Last week we looked at how property testing can impact design. The biggest impact is simply ensuring that we think about abstractions in terms of their properties. Of course, it also gives us more powerful test suites that involve quite a bit less code. (And that can matter a fair bit, since test suites against non-system boundaries can be considered minor technical debt, so it’s especially good to reduce their size.)

But last week, we largely looked at property testing from a functional programming perspective. This week, I’d like to convince you it applies equally well even to imperative designs.
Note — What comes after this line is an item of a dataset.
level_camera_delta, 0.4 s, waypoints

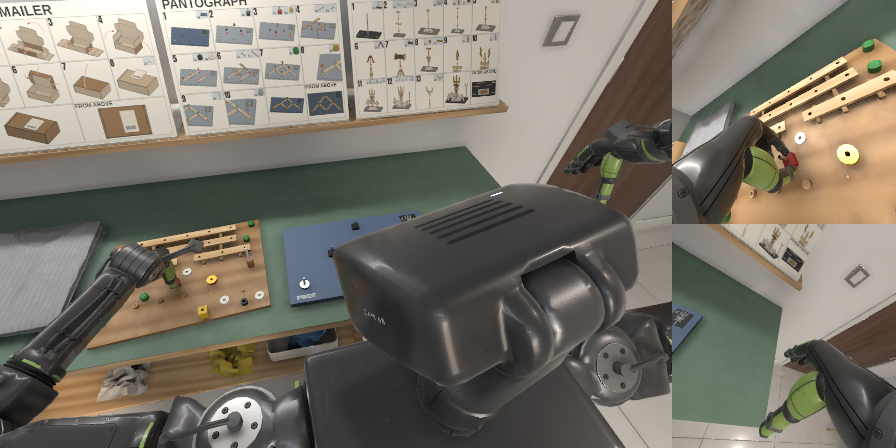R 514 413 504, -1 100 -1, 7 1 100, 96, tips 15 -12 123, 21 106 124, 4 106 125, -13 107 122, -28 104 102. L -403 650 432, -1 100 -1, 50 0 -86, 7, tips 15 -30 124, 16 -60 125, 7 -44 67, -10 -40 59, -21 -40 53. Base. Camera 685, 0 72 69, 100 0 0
Diving right in with an example

I happen to have a tiny little C API I’m working on right now:

int buffer_init(struct buffer* buf,
                int alignment,
                unsigned long long initial_size_bytes);
void buffer_destroy(struct buffer* buf);
int buffer_alloc(struct buffer* buf,
                 unsigned long long size_bytes,
                 void **out_ptr,
                 unsigned *out_index);
void *buffer_index(struct buffer *buf, unsigned index);

The idea behind this API is pretty much just to talk about allocated space in terms of indexes into a buffer, rather than pointers to arbitrary memory. Above we see functions to create/destroy a buffer, as well as to allocate space within it and index into it.

This API is small enough that I’m unlikely to discover (from property testing) any flaws with how I’ve designed the above function prototypes. That is something that can happen with larger APIs, especially if it’s the first time you’re really thinking about them in terms of their properties. (Re-examining these prototypes just now, we might question whether out_ptr should be there, but we’re unlikely to answer that question merely from property testing; that’s a question about how it is most commonly used.)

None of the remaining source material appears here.